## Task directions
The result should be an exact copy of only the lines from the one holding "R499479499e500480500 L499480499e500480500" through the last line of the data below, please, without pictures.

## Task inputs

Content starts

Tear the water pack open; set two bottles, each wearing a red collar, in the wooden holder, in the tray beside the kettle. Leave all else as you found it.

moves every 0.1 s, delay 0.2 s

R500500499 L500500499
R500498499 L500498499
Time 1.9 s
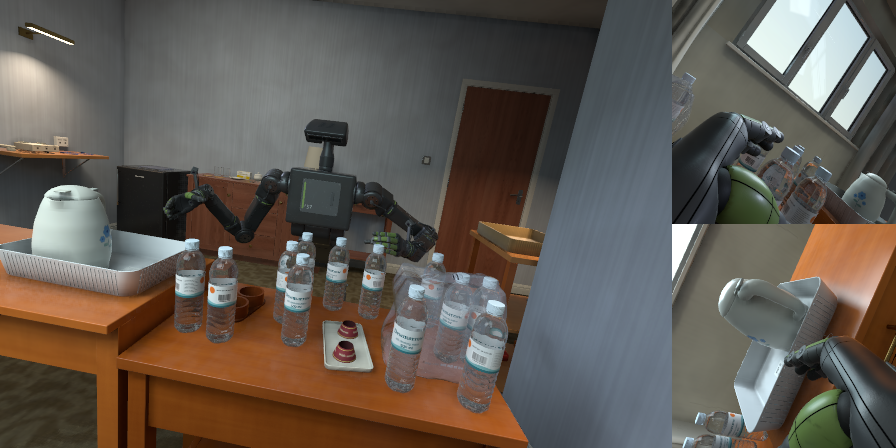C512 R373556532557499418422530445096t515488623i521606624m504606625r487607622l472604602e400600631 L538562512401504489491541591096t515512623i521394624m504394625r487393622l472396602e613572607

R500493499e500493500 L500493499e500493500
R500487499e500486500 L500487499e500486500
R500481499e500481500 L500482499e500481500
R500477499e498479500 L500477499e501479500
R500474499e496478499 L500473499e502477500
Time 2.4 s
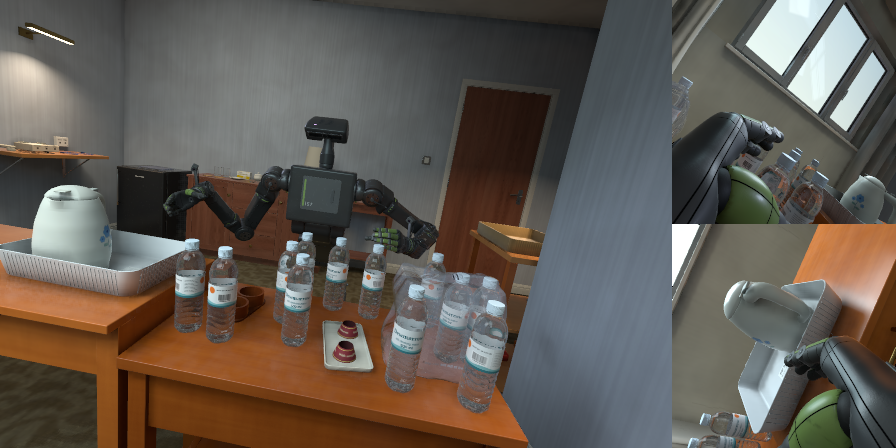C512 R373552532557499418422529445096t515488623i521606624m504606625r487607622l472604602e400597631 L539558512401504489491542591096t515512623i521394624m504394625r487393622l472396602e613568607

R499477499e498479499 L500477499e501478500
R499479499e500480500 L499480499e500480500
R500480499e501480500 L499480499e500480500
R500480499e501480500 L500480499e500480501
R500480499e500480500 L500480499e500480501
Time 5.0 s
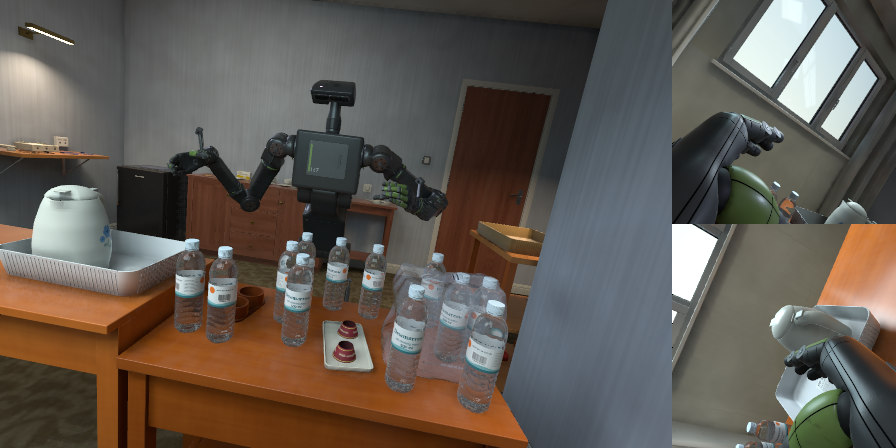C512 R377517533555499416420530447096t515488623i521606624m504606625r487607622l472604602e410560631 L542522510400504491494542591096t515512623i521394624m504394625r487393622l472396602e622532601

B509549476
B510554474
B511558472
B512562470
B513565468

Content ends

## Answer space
R499479499e500480500 L499480499e500480500
R500480499e501480500 L499480499e500480500
R500480499e501480500 L500480499e500480501
R500480499e500480500 L500480499e500480501
Time 5.0 s
C512 R377517533555499416420530447096t515488623i521606624m504606625r487607622l472604602e410560631 L542522510400504491494542591096t515512623i521394624m504394625r487393622l472396602e622532601

B509549476
B510554474
B511558472
B512562470
B513565468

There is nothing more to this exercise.